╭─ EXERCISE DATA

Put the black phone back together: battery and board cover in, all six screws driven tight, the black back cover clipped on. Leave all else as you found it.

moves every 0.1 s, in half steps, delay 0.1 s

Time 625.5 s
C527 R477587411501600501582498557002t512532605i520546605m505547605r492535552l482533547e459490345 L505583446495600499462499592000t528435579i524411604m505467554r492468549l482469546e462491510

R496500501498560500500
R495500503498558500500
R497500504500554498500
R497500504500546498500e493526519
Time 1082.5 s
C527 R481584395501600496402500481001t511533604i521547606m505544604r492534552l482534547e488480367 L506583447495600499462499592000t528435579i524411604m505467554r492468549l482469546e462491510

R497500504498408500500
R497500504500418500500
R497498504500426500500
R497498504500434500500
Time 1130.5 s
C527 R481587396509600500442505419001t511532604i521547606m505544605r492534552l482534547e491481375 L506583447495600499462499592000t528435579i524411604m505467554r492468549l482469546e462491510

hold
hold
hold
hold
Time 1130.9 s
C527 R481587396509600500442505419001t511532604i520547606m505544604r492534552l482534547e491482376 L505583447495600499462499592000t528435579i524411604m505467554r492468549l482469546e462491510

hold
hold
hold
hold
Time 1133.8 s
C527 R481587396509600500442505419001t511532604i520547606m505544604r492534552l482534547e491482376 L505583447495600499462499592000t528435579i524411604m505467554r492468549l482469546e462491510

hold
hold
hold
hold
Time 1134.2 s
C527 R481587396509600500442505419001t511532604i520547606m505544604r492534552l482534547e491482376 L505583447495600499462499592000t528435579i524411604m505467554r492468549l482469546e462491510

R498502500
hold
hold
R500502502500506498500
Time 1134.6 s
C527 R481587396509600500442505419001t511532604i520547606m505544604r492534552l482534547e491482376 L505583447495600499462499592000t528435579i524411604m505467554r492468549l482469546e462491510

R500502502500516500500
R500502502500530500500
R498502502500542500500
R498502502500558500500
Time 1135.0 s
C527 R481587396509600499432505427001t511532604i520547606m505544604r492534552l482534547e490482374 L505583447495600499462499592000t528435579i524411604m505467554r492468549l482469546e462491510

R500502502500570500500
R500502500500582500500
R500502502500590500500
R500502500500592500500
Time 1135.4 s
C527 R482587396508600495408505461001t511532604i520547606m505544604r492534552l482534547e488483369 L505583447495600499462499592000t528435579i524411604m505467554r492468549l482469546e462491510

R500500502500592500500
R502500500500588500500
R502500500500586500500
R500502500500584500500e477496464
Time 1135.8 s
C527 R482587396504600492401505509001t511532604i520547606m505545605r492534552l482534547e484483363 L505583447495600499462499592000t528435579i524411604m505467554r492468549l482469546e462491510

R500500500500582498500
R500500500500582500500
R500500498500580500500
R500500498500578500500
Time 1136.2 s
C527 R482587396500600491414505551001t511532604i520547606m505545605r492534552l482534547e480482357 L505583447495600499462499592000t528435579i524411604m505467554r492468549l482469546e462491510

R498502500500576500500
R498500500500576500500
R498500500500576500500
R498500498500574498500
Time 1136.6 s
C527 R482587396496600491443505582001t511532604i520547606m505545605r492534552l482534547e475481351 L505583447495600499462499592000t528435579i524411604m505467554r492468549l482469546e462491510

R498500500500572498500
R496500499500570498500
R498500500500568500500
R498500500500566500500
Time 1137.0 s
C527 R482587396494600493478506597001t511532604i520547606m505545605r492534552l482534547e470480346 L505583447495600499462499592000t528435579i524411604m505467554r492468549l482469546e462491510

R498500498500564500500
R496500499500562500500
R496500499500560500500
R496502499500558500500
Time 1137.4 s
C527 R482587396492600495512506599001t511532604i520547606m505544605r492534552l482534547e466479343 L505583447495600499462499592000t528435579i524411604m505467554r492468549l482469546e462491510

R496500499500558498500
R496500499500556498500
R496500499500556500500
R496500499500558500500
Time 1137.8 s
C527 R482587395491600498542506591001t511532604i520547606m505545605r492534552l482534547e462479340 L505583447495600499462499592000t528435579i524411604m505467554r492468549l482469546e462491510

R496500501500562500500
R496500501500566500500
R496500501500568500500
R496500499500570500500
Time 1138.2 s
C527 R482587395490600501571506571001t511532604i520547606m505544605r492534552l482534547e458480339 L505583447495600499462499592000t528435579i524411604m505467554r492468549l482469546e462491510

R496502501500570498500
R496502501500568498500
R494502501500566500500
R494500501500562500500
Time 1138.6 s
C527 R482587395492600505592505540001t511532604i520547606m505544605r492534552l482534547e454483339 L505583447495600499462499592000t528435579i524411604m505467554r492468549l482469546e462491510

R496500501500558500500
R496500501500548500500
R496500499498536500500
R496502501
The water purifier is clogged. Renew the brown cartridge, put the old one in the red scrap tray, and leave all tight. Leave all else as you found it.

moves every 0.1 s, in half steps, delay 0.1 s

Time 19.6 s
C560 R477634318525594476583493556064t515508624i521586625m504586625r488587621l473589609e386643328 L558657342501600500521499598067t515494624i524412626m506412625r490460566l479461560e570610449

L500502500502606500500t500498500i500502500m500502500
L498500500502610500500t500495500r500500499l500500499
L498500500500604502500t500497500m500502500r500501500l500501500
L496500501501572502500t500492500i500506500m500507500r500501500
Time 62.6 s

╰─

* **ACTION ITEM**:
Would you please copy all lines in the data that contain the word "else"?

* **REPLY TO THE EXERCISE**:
Put the black phone back together: battery and board cover in, all six screws driven tight, the black back cover clipped on. Leave all else as you found it.
The water purifier is clogged. Renew the brown cartridge, put the old one in the red scrap tray, and leave all tight. Leave all else as you found it.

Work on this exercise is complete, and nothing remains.